Videos and photos from the event went viral, prompting lawmakers to hold several hearings. Both the Senate and House of Representatives have since approved caps on agency spending and travel, though neither plan has become law.
The Obama administration issued a directive in May to federal agencies to reduce travel budgets by 30 percent in fiscal year 2013 and implement new rules for conference spending. The memo said the cuts would build on ongoing efforts to reduce administrative spending.
Travel and convention groups have noticed changes in conference participation already as agencies try to be more frugal.
The National Park Service and other agencies pulled about a dozen employees just a few days before they were scheduled to attend an international wetlands conference in early June, according to conference planners.
Business was booming at the National Conference Center in Virginia before the GSA scandal broke. Kurt Krause, the general manager, said the facility lost almost $1 million in May alone through cancellations and poor attendance.
About two-thirds of his business is with the federal government and military, and Krause said the conferences and training events are far from lavish. "We're a distraction-free learning environment...there's no golf course, there's no spa. You're here to learn," he said.
Lately, cancellations have cropped up across the country, in vacation hot spots and less exciting locales, Hansen said.
He said the full impact has not emerged yet because his group is hearing that uncertainty around questions such as what steps Congress might take to further curb agency travel has practically ground government-related conference planning to a halt.
"We might not see some of this impact for another couple of months," Hansen said.
The uncertainty comes at a still-fragile time for the conference and travel industry.
Group hotel demand, which is an indicator of conference-related bookings, fell slightly in 2007 and 2008 before tumbling 15 percent in 2009. Despite growth in 2010 and 2011, group hotel demand still has not reached pre-recession levels, according to data from Smith Travel Research.
MORE CUTS TO COME?
Jereon Brown, a spokesman for the Department of Housing and Urban Development, said the department is trying to take a common-sense approach to travel changes, adding extra layers of scrutiny to employee requests to attend conferences.
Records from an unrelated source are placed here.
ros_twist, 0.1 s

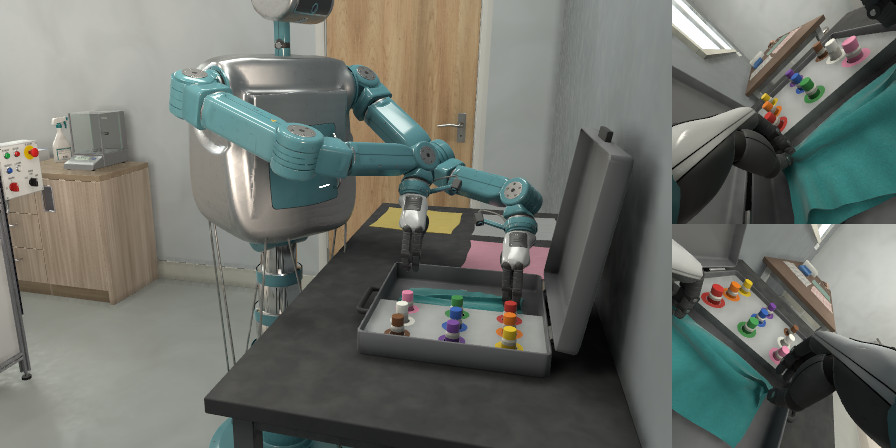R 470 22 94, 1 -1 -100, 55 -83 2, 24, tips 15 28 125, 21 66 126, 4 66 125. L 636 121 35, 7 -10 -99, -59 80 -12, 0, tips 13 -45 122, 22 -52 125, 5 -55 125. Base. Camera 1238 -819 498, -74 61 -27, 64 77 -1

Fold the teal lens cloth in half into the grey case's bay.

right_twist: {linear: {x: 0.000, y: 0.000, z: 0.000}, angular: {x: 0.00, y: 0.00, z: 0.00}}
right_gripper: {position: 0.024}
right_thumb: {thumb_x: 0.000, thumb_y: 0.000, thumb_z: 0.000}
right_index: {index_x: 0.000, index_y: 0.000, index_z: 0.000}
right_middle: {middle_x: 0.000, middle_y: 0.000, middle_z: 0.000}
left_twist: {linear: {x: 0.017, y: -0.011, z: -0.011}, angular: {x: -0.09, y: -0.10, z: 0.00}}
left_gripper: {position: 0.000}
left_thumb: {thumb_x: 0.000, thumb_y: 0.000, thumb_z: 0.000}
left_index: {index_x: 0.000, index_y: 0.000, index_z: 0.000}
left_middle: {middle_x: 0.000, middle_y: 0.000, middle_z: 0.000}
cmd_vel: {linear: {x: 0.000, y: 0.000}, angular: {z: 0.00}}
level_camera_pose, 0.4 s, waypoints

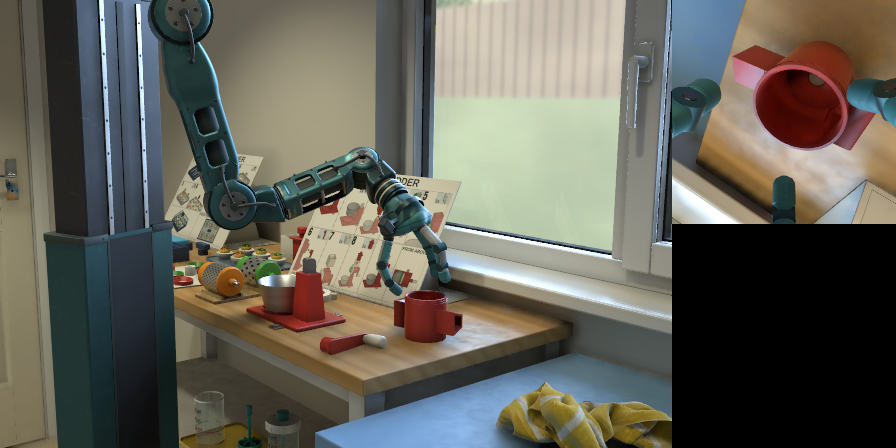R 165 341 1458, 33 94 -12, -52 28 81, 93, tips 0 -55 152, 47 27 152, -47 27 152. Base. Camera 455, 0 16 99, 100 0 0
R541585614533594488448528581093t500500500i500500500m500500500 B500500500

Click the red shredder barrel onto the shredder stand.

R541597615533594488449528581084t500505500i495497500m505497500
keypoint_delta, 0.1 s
And officials believe they can replace some of that interaction by doubling up on virtual meetings - Skype chats, teleconferences, etc. They are also trying to train more employees in-house to cut costs, Brown said.
"No federal employee wants to be thought of as wasting money at a conference," he said. "There's extra caution in, 'Do I need to go to this conference? Is there another way of getting this training?'"
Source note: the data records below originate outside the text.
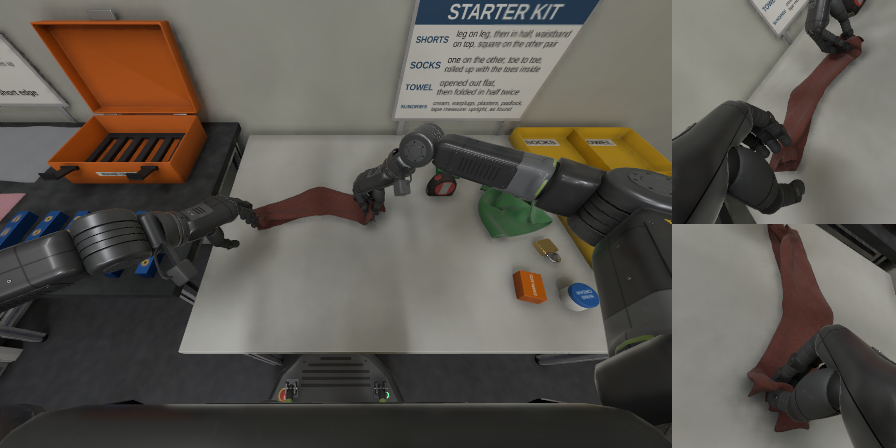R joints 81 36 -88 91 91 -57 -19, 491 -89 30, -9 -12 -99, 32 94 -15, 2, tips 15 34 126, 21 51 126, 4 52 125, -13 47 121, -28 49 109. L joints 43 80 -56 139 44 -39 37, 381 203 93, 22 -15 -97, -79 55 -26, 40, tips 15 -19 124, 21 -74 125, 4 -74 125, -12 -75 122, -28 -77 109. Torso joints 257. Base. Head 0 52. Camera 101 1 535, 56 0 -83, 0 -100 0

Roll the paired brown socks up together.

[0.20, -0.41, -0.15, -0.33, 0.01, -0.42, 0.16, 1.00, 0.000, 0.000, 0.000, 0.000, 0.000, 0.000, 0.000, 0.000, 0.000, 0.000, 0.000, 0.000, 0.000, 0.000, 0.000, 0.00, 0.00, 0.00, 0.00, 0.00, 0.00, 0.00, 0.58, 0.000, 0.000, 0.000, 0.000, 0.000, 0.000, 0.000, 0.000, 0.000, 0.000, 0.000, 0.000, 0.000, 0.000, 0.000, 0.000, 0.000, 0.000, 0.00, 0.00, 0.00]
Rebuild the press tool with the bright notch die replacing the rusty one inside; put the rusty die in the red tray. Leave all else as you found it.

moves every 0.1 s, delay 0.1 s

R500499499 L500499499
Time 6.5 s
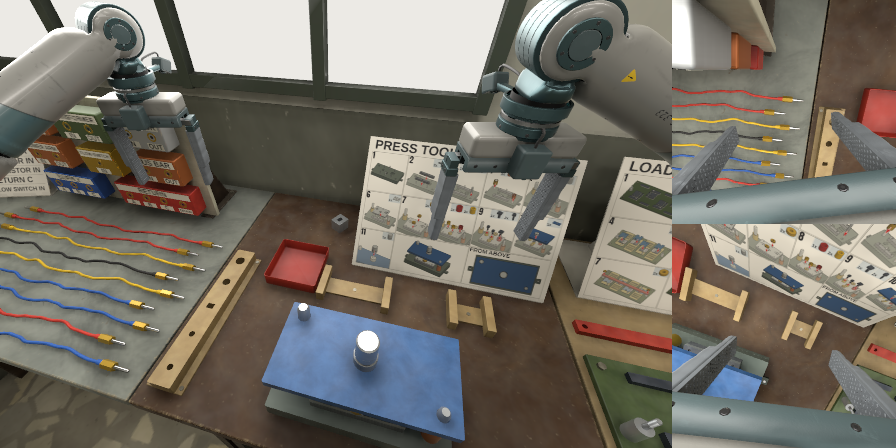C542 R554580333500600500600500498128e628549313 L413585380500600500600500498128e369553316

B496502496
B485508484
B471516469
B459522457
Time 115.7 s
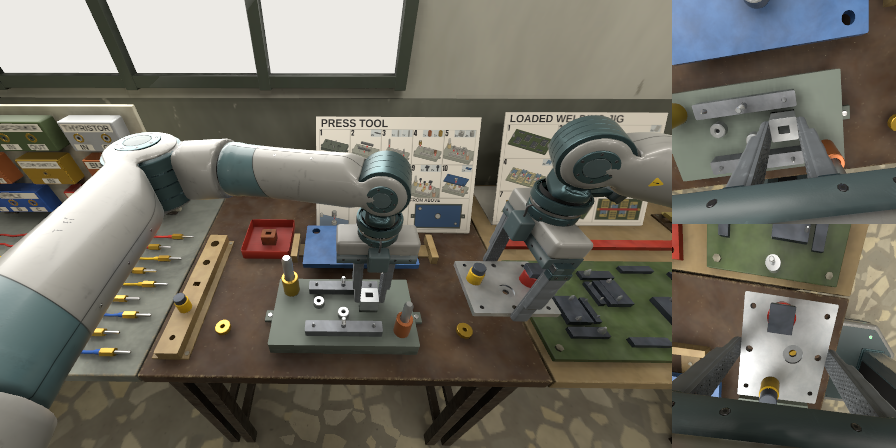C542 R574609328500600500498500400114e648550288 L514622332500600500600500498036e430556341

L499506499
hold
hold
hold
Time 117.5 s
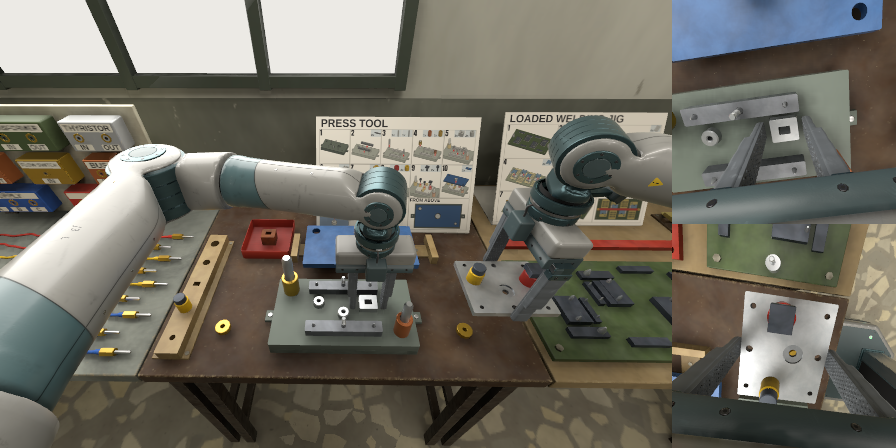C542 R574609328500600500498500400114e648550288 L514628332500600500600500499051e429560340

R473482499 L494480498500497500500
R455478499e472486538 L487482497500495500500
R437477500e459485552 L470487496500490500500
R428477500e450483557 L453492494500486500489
Federal agencies may have to dig even deeper if Congress moves forward with tougher conference spending rules.
The Senate approved an amendment to U.S. Postal Service legislation that would block agencies from sponsoring more than one conference a year, cap the number of employees who can attend overseas conferences and require more reporting about travel spending. The House attached the amendment to a government transparency bill.
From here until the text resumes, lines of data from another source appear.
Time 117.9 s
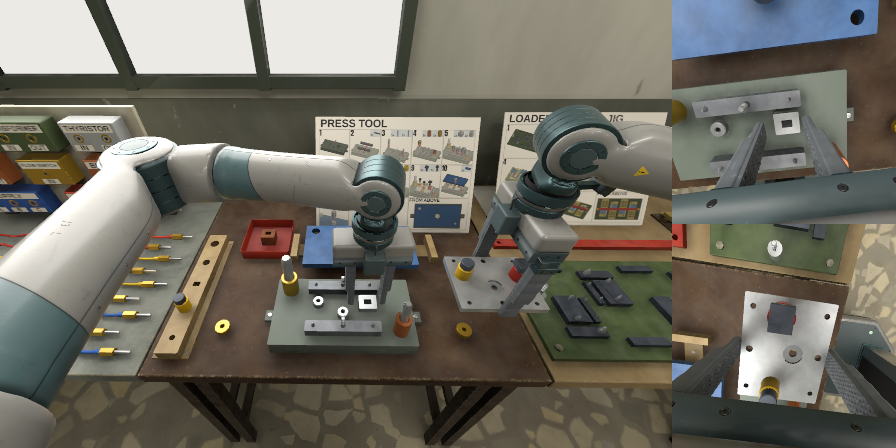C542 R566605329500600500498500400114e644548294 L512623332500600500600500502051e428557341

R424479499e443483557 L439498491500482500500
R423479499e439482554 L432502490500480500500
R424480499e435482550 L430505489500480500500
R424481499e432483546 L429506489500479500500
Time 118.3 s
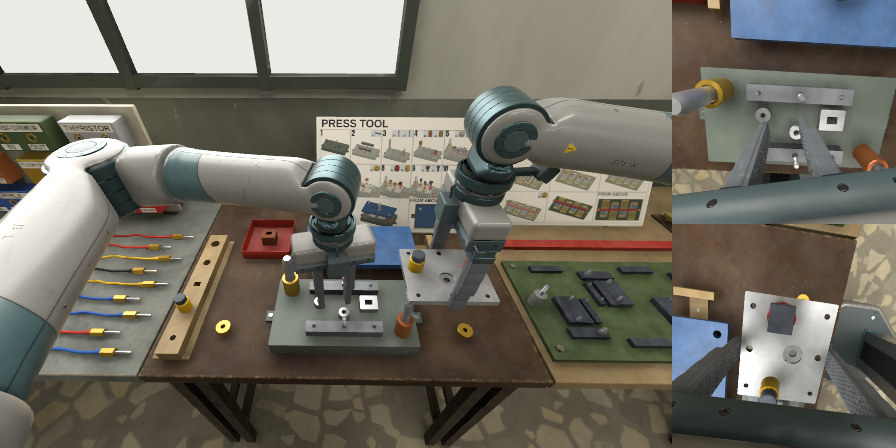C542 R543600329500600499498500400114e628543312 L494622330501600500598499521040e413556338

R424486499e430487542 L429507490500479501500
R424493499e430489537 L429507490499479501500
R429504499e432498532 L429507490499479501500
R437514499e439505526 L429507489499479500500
Neither the transparency bill nor the postal bill have yet passed both sides of Congress.
Senator Tom Coburn, the Republican who offered the plan, said at the time that the changes would protect the federal government from unnecessary travel and prevent future scandals.
Trade associations and other groups asked lawmakers to delete portions of the amendment they believe would unnecessarily hurt industry conferences.
The American Society of Association Executives said in a letter to Congress that the broad one-per-year language could mean if employees of an agency attended a conference, no other agency employees could attend conferences that year.
"The overly restrictive policies are just bad for everybody," Hansen said. "We have confidence that if these measures were brought up for a vote again, slightly removed from the crisis, that members would take a more level-headed approach."